Body (sub-themes to develop):
- Pros: Assured market access through integrator buyback; technology transfer; quality inputs; small-farmer income stability. The Suguna and Venky's contract poultry model in Tamil Nadu and Andhra Pradesh demonstrates the upside at scale.
- Cons: Price dependence on integrator; risk transfer to small farmer; biosecurity concentration as seen in Namakkal-style clusters; lock-in to one integrator's value chain; uneven bargaining power.
- Policy framework: 2018 Model Contract Farming Act, state implementation in Tamil Nadu, Andhra Pradesh, Maharashtra; NABARD area-cluster financing; Model Land Leasing Act 2016 for land-leasing dimension.
Conclusion: Contract farming and land leasing offer scalable institutional answers to fragmented holdings, with the Silver Revolution poultry model demonstrating that the framework can lift small farmers when biosecurity, integrator-side discipline, and price-discovery mechanisms (NECC-style) are in place.
Why the Geography of Indian Poultry Is Not Random
The Spatial Concentration Thesis
The spatial geography of Indian poultry describes the systematic pattern by which commercial egg and broiler production concentrates in a small number of states, with the South India trio (Andhra Pradesh, Tamil Nadu, Telangana) producing roughly 70 percent of national commercial egg output according to Department of Animal Husbandry and Dairying figures. Beneath this state-level pattern sits a district-level cluster geography in which a single Tamil Nadu district (Namakkal) accounts for approximately 20 percent of India eggs.

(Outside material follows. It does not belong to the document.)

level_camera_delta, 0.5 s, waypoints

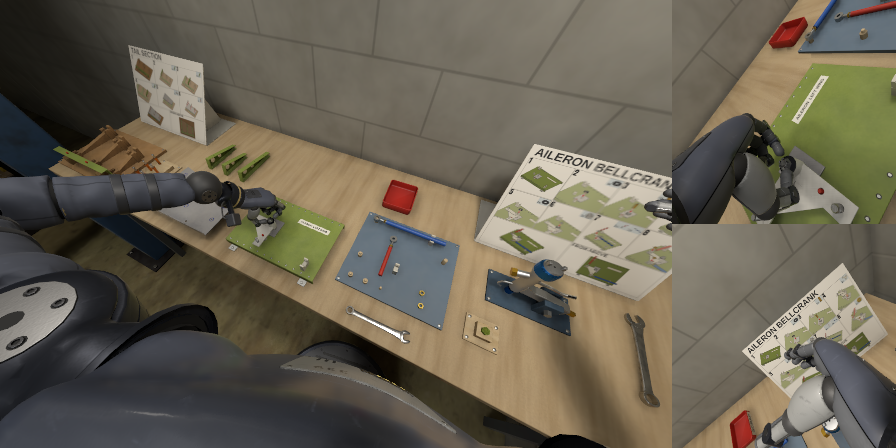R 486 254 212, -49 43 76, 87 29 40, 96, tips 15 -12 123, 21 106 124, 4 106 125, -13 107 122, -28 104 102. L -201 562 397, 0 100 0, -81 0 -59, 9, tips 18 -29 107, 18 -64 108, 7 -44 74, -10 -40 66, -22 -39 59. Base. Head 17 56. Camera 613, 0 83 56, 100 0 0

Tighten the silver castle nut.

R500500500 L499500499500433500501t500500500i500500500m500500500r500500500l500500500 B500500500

The concentration matters for four reasons: it determines where rural employment from the Silver Revolution actually lands; it dictates which states attract integrator investment from Suguna, Venky's, and Godrej; it shapes the cold-chain and transport policy agenda; and it explains why backyard poultry remains the dominant mode in the North-East, Odisha, Jharkhand, and the tribal belt where commercial penetration has been limited.

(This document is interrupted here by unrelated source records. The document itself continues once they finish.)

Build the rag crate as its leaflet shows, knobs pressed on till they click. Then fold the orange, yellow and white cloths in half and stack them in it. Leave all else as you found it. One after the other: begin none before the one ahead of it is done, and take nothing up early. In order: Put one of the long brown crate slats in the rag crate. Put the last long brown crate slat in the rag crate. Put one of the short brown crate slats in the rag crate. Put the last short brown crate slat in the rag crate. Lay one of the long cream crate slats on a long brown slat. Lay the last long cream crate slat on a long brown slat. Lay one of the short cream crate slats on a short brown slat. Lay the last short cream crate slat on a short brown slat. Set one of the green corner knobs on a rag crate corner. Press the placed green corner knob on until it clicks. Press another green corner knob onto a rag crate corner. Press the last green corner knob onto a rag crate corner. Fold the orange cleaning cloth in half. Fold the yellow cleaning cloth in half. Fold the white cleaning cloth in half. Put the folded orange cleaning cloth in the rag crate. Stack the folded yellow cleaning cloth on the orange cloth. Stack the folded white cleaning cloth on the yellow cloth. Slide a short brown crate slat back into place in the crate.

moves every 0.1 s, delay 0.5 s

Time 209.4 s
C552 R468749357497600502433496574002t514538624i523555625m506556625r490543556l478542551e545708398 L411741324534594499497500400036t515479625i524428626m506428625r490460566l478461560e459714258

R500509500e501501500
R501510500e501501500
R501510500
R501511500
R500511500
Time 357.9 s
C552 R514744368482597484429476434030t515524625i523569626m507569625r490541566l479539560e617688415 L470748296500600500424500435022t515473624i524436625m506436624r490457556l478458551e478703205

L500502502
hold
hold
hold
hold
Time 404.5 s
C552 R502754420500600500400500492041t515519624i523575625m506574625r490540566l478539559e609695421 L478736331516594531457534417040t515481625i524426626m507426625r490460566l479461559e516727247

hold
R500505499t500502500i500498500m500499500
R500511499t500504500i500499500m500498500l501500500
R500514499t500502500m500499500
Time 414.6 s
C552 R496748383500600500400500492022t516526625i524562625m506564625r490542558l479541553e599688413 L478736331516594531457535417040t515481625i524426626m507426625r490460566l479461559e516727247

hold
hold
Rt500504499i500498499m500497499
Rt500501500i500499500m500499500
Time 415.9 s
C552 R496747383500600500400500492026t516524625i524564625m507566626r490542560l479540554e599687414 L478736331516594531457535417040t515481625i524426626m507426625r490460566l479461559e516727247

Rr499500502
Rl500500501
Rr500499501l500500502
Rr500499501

South India Dominance: The Three-State Anchor
Andhra Pradesh, Tamil Nadu, and Telangana
What is the significance of South India dominance. The three southern leader states are not interchangeable; each plays a distinct structural role in the national poultry industry and each carries a different combination of geographic advantages. Together they form the core engine of the Silver Revolution.
- Andhra Pradesh: The largest egg producer in the country, with the Visakhapatnam-Krishna belt as its commercial core. AP combines its own maize output with proximity to Hyderabad demand and a strong integrator presence (Venky’s and Suguna both operate large footprints). The state benefits from a moderate Deccan plateau climate that suits layer-bird productivity.

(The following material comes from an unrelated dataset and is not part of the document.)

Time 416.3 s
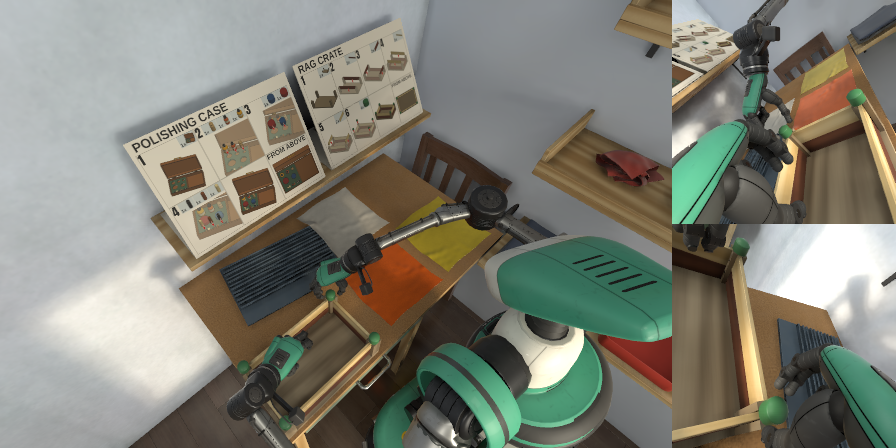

- Tamil Nadu: The second-largest producer, anchored by the world-renowned Namakkal cluster. Tamil Nadu Veterinary and Animal Sciences University and the Veterinary College Namakkal provide the technical backbone. Chennai and Bengaluru metropolitan demand absorbs the cluster’s output via overnight road transport. Suguna Foods is headquartered in Coimbatore.
- Telangana: Third-largest, with Hyderabad as the NECC headquarters and a hub for Venky’s-style integrator operations. The state’s central position connects southern feed-belt maize sourcing to both AP and Karnataka demand markets.
- The combined share: DAHD figures consistently show these three states producing roughly seven-tenths of national commercial egg output. The concentration is so durable that any national poultry-policy intervention has to begin with this trio.
Namakkal Case Study: The World's Most Concentrated Poultry Cluster
How One Tamil Nadu District Became the Egg Bowl of India
Namakkal district in Tamil Nadu is often described as the egg bowl of India or the poultry capital of India. The district produces approximately 20 percent of national egg output at a peak rate of 4 to 5 crore eggs per day, supported by an estimated 5 to 6 crore layer birds within a roughly 30-kilometre cluster radius.
- Origin in pioneer entrepreneurship: Commercial layer farming began in Namakkal in the 1970s with local Patel-community entrepreneurs, including P. Manickavasagam, who built the first commercial layer farms. The cluster grew organically as success attracted neighbouring farmers and supporting industries.
- Cluster-economy mechanics: Hatcheries, feed mills, veterinary diagnostic services, egg-grading and packing units, and small-farmer contract networks all co-locate within 30 kilometres. Transaction costs (transport of chicks, feed delivery, veterinary call-outs) fall by an order of magnitude compared with dispersed operations.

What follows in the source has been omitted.